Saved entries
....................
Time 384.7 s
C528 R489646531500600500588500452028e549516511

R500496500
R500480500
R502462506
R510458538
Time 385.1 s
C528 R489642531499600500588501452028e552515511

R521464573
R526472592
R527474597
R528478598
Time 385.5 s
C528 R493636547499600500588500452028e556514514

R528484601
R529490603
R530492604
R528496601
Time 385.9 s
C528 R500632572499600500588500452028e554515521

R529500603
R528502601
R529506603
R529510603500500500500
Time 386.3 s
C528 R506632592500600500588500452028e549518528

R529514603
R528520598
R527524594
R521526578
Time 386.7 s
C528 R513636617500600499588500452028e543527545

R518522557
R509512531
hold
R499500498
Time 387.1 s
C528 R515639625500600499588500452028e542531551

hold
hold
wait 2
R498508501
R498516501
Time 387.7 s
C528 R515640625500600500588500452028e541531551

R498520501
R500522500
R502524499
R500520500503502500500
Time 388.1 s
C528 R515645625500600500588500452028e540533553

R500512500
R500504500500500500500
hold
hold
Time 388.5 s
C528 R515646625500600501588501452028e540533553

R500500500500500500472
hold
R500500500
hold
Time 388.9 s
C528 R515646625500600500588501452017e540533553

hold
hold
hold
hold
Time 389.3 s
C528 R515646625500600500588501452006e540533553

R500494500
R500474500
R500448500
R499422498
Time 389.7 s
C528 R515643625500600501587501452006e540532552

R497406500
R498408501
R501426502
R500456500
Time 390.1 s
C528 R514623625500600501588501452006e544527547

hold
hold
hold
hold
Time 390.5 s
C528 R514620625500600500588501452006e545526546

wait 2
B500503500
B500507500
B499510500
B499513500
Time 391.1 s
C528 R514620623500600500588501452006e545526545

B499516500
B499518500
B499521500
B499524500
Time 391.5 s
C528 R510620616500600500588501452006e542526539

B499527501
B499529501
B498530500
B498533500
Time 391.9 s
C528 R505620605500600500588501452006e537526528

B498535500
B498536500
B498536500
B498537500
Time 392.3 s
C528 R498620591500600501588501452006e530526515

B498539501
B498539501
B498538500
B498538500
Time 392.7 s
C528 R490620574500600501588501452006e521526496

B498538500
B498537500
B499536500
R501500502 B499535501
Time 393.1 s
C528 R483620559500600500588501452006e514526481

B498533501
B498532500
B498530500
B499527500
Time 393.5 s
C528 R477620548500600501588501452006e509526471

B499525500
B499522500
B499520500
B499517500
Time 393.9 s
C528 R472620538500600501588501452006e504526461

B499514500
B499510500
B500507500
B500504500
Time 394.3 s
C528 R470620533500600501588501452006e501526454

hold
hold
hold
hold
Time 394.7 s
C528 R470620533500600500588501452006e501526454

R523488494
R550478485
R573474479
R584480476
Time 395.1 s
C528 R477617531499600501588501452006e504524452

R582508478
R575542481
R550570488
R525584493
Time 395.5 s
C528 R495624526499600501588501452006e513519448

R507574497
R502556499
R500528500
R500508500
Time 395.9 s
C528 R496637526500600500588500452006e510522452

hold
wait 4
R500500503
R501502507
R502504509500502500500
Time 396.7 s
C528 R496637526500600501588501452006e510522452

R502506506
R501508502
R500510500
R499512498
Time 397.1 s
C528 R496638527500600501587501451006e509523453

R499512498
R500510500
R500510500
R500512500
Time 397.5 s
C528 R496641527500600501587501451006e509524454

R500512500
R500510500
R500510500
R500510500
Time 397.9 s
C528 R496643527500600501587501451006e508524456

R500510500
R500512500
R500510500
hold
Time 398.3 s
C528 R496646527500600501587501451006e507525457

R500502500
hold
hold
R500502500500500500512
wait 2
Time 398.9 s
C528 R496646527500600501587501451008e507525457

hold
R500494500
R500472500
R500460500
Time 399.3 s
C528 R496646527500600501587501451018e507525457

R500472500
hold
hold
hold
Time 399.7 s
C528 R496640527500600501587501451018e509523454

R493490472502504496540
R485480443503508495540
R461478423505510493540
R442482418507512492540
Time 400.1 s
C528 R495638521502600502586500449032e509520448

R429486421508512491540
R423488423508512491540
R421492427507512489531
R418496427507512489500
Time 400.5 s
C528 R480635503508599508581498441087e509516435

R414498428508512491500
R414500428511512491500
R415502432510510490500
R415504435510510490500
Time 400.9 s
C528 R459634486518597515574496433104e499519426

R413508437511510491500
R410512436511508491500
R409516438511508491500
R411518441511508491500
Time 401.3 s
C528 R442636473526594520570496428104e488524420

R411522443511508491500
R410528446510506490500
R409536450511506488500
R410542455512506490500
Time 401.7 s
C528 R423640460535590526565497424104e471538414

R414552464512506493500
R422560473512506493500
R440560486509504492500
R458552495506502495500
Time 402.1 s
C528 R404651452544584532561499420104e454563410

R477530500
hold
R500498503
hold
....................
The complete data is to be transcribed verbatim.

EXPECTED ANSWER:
Time 384.7 s
C528 R489646531500600500588500452028e549516511

R500496500
R500480500
R502462506
R510458538
Time 385.1 s
C528 R489642531499600500588501452028e552515511

R521464573
R526472592
R527474597
R528478598
Time 385.5 s
C528 R493636547499600500588500452028e556514514

R528484601
R529490603
R530492604
R528496601
Time 385.9 s
C528 R500632572499600500588500452028e554515521

R529500603
R528502601
R529506603
R529510603500500500500
Time 386.3 s
C528 R506632592500600500588500452028e549518528

R529514603
R528520598
R527524594
R521526578
Time 386.7 s
C528 R513636617500600499588500452028e543527545

R518522557
R509512531
hold
R499500498
Time 387.1 s
C528 R515639625500600499588500452028e542531551

hold
hold
wait 2
R498508501
R498516501
Time 387.7 s
C528 R515640625500600500588500452028e541531551

R498520501
R500522500
R502524499
R500520500503502500500
Time 388.1 s
C528 R515645625500600500588500452028e540533553

R500512500
R500504500500500500500
hold
hold
Time 388.5 s
C528 R515646625500600501588501452028e540533553

R500500500500500500472
hold
R500500500
hold
Time 388.9 s
C528 R515646625500600500588501452017e540533553

hold
hold
hold
hold
Time 389.3 s
C528 R515646625500600500588501452006e540533553

R500494500
R500474500
R500448500
R499422498
Time 389.7 s
C528 R515643625500600501587501452006e540532552

R497406500
R498408501
R501426502
R500456500
Time 390.1 s
C528 R514623625500600501588501452006e544527547

hold
hold
hold
hold
Time 390.5 s
C528 R514620625500600500588501452006e545526546

wait 2
B500503500
B500507500
B499510500
B499513500
Time 391.1 s
C528 R514620623500600500588501452006e545526545

B499516500
B499518500
B499521500
B499524500
Time 391.5 s
C528 R510620616500600500588501452006e542526539

B499527501
B499529501
B498530500
B498533500
Time 391.9 s
C528 R505620605500600500588501452006e537526528

B498535500
B498536500
B498536500
B498537500
Time 392.3 s
C528 R498620591500600501588501452006e530526515

B498539501
B498539501
B498538500
B498538500
Time 392.7 s
C528 R490620574500600501588501452006e521526496

B498538500
B498537500
B499536500
R501500502 B499535501
Time 393.1 s
C528 R483620559500600500588501452006e514526481

B498533501
B498532500
B498530500
B499527500
Time 393.5 s
C528 R477620548500600501588501452006e509526471

B499525500
B499522500
B499520500
B499517500
Time 393.9 s
C528 R472620538500600501588501452006e504526461

B499514500
B499510500
B500507500
B500504500
Time 394.3 s
C528 R470620533500600501588501452006e501526454

hold
hold
hold
hold
Time 394.7 s
C528 R470620533500600500588501452006e501526454

R523488494
R550478485
R573474479
R584480476
Time 395.1 s
C528 R477617531499600501588501452006e504524452

R582508478
R575542481
R550570488
R525584493
Time 395.5 s
C528 R495624526499600501588501452006e513519448

R507574497
R502556499
R500528500
R500508500
Time 395.9 s
C528 R496637526500600500588500452006e510522452

hold
wait 4
R500500503
R501502507
R502504509500502500500
Time 396.7 s
C528 R496637526500600501588501452006e510522452

R502506506
R501508502
R500510500
R499512498
Time 397.1 s
C528 R496638527500600501587501451006e509523453

R499512498
R500510500
R500510500
R500512500
Time 397.5 s
C528 R496641527500600501587501451006e509524454

R500512500
R500510500
R500510500
R500510500
Time 397.9 s
C528 R496643527500600501587501451006e508524456

R500510500
R500512500
R500510500
hold
Time 398.3 s
C528 R496646527500600501587501451006e507525457

R500502500
hold
hold
R500502500500500500512
wait 2
Time 398.9 s
C528 R496646527500600501587501451008e507525457

hold
R500494500
R500472500
R500460500
Time 399.3 s
C528 R496646527500600501587501451018e507525457

R500472500
hold
hold
hold
Time 399.7 s
C528 R496640527500600501587501451018e509523454

R493490472502504496540
R485480443503508495540
R461478423505510493540
R442482418507512492540
Time 400.1 s
C528 R495638521502600502586500449032e509520448

R429486421508512491540
R423488423508512491540
R421492427507512489531
R418496427507512489500
Time 400.5 s
C528 R480635503508599508581498441087e509516435

R414498428508512491500
R414500428511512491500
R415502432510510490500
R415504435510510490500
Time 400.9 s
C528 R459634486518597515574496433104e499519426

R413508437511510491500
R410512436511508491500
R409516438511508491500
R411518441511508491500
Time 401.3 s
C528 R442636473526594520570496428104e488524420

R411522443511508491500
R410528446510506490500
R409536450511506488500
R410542455512506490500
Time 401.7 s
C528 R423640460535590526565497424104e471538414

R414552464512506493500
R422560473512506493500
R440560486509504492500
R458552495506502495500
Time 402.1 s
C528 R404651452544584532561499420104e454563410

R477530500
hold
R500498503
hold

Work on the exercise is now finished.